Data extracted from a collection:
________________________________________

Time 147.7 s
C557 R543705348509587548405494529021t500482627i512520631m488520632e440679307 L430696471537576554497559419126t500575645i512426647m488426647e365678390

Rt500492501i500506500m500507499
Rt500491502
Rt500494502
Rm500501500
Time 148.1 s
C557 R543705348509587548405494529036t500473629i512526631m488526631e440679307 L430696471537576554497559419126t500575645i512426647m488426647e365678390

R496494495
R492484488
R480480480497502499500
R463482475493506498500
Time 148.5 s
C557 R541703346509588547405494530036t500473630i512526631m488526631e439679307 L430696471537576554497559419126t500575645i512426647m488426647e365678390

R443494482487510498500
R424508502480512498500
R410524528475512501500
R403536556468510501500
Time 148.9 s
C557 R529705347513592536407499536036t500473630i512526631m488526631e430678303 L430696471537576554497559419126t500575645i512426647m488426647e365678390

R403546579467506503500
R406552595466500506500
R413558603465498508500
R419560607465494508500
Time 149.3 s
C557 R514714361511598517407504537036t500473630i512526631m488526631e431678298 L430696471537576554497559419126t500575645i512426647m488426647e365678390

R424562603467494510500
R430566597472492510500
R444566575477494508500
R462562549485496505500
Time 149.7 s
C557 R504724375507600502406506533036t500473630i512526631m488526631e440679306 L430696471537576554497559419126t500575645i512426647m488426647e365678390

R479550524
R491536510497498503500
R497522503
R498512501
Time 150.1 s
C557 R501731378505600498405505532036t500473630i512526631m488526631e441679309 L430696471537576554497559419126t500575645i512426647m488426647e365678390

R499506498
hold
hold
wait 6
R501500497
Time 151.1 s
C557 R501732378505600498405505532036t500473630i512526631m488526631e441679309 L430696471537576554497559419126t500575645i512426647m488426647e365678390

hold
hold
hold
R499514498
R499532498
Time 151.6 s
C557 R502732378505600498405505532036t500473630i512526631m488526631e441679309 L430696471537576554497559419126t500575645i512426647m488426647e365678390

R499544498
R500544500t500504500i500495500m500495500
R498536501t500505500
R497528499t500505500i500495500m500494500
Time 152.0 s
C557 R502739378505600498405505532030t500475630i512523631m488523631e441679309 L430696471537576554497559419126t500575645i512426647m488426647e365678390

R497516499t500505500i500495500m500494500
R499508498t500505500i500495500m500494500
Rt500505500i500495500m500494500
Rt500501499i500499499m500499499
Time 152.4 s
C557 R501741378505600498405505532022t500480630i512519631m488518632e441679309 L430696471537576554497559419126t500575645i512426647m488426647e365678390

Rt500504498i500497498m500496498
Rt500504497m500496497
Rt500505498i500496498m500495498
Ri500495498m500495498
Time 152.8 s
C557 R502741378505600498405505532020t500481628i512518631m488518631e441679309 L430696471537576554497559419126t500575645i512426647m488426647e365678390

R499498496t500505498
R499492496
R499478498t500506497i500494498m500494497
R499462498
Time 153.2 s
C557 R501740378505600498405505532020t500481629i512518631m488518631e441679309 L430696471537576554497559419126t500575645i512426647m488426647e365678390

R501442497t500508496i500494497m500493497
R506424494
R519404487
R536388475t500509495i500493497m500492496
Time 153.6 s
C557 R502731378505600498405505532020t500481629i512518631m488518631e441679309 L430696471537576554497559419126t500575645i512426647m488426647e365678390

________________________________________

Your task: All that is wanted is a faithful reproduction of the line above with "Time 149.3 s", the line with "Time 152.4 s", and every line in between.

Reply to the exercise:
Time 149.3 s
C557 R514714361511598517407504537036t500473630i512526631m488526631e431678298 L430696471537576554497559419126t500575645i512426647m488426647e365678390

R424562603467494510500
R430566597472492510500
R444566575477494508500
R462562549485496505500
Time 149.7 s
C557 R504724375507600502406506533036t500473630i512526631m488526631e440679306 L430696471537576554497559419126t500575645i512426647m488426647e365678390

R479550524
R491536510497498503500
R497522503
R498512501
Time 150.1 s
C557 R501731378505600498405505532036t500473630i512526631m488526631e441679309 L430696471537576554497559419126t500575645i512426647m488426647e365678390

R499506498
hold
hold
wait 6
R501500497
Time 151.1 s
C557 R501732378505600498405505532036t500473630i512526631m488526631e441679309 L430696471537576554497559419126t500575645i512426647m488426647e365678390

hold
hold
hold
R499514498
R499532498
Time 151.6 s
C557 R502732378505600498405505532036t500473630i512526631m488526631e441679309 L430696471537576554497559419126t500575645i512426647m488426647e365678390

R499544498
R500544500t500504500i500495500m500495500
R498536501t500505500
R497528499t500505500i500495500m500494500
Time 152.0 s
C557 R502739378505600498405505532030t500475630i512523631m488523631e441679309 L430696471537576554497559419126t500575645i512426647m488426647e365678390

R497516499t500505500i500495500m500494500
R499508498t500505500i500495500m500494500
Rt500505500i500495500m500494500
Rt500501499i500499499m500499499
Time 152.4 s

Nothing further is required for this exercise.